R/read.table.fast.R

#' read.delim fast, on a subset of columns
#' 
#' If you have a huge file & are only interested in some of the columns,
#' \code{read.delim.fast} can be much much faster. It depends on how many
#' columns there are. If you have a VERY fast file, then \code{\link{read.table.fast}}
#' and subsetting columns after may still be faster.
#' 
#' Some testing on a 1134514 x 32 column file (an Illumina Omni1M TXT file),
#' extracting 5 columns of interest saw a 4.8x speedup (8.5 vs 40.5 sec).
#' 
#' @section timing:
#' a <- read.delim.fast(file, skip=11, nrows=10, columns=1:5)                   \cr
#' system.time(a <- read.delim.fast(file, skip=11, nrows=1134514, columns=1:5)) \cr
#' #  user  system elapsed                                                   \cr
#' # 7.550   2.240   8.457                                                   \cr
#' system.time(a <- read.delim(file, skip=11, nrows=1134514)[,1:5])             \cr
#' #   user  system elapsed                                                  \cr
#' # 39.070   1.190  40.451                                                  \cr
#'
#' @note WARNING
#' In general this code works really well when there are the same number of column names
#' as there are columns. It works great on tsv and csv files not produced by \R, since
#' they almost always have the same number of colnames as columns.\cr
#' \R likes to do some strange things with \code{\link{write.table}} and \code{\link{write.csv}},
#' where if row.names=TRUE, then there will be 1 fewer colnames as there are columns of
#' data. When using \code{\link{read.table}} and \code{\link{read.csv}}, this signals that 
#' the 1st column should be the \code{row.names}, then the subsequent columns are cols \code{1-N}.

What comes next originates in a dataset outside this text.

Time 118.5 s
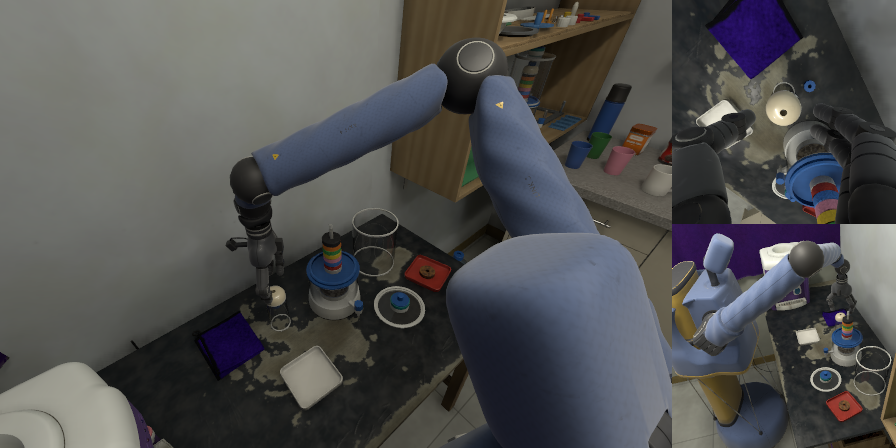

#' Since this code uses GNU \code{cut}, it's not aware of this & will likely shift the colnames and columns. 
#' 
#' @inheritParams utils::read.delim
#' @param columns a character vector of column names to import; or a numeric vector 
#'  of column indices to import; or a logical vector same length as ncol(file)
#' @return a \code{data.frame} containing just the columns of interest, just like
#' you'd get from \code{\link{read.table}}, only much faster.
#' 
#' @author Mark Cowley, 2012-06-22
#' @rdname read.table.fast
#' @aliases read.table.fast
#' @export
#' @importFrom utils read.table
#' @docType methods
#'
#' @examples
#' ##
#' ## read.table.fast examples\cr
#' ##
#' test1 <- data.frame(a=letters[1:5], b=LETTERS[1:5], c=1:5, d=rnorm(5))
#' tf <- tempfile()
#' 
#' write.table(test1, tf)
#' # [1] "\"a\" \"b\" \"c\" \"d\""               
#' # [2] "\"1\" \"a\" \"A\" 1 0.379498970282498" 
#' # note the missing leading blank -- cut is NOT happy with this
#' readLines(tf)
#' read.table(tf)[,1:4]
#' # read.table.fast(tf, columns=1:4)
#' 
#' unlink(tf)
#' 
read.table.fast <- function(file, skip=0, nrows=-1, header=TRUE, row.names, sep="", ..., columns=NULL) {
	if( sep == "" ) stop("This function won't work for sep=\"\", since there is 1 less column in header wrt the table & this is too hard to code at this time of night.")
	if( missing(row.names) ) row.names <- NULL
	if( nrows == 0 && !header ) return(data.frame())
	
	top <- read.table(file, skip=skip, nrows=5, header=header, row.names=row.names, sep=sep, ...)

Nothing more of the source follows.